WireViz Embed images in SVG output

[Update 2020-11-16]

This PR has evolved from simply fixing how relative image paths are resolved, to embedding any images in the SVG file by default, eliminating the original issue.

Previously, paths to images were resolved relatively to the specified output file instead of the input file.

This produces errors when calling WireViz with the -o flag, creating output files in a different location from the input.

This PR [partially, see comment below] fixes the problem.

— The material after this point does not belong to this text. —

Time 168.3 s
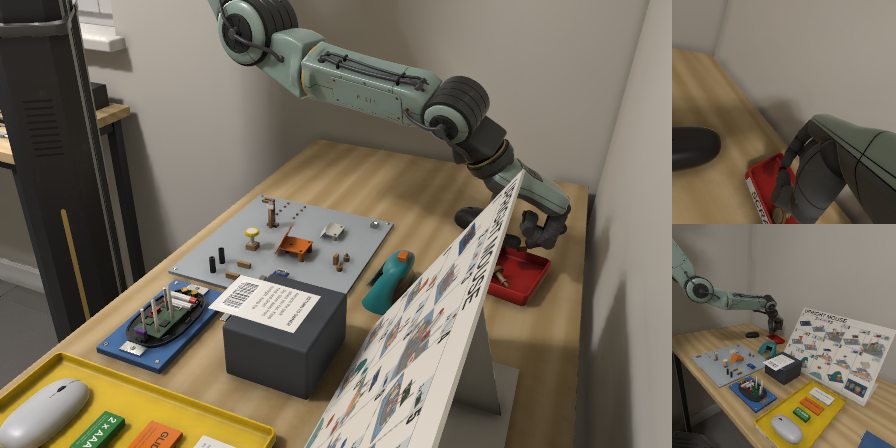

Additionally, it eliminates the need for passing a gv_dir variable to the Image class, resolving paths beforehand and passing the absolute path to the Image class.

Oct 24 '20 19:10 17o2

It seems GraphViz only links to the image in the SVG output. This might be problematic if the output is stored in a different directory from the input, or moved afterwards. Further investigation is required.

Oct 24 '20 20:10 17o2

@kvid I'd be interesting in your input on this topic. The solution would be complete if it wasn't for the fact that the SVG, and by extension, the HTML output, depend on having a working link to the original image file.

The .gv file is also affected, but this should be less of a problem for the average user, since this is just an intermediate file.

It seems that GraphViz does not offer a way to embed images?

Oct 24 '20 20:10 17o2

Here are some new discoveries that might fix the above mentioned problem with embedded images.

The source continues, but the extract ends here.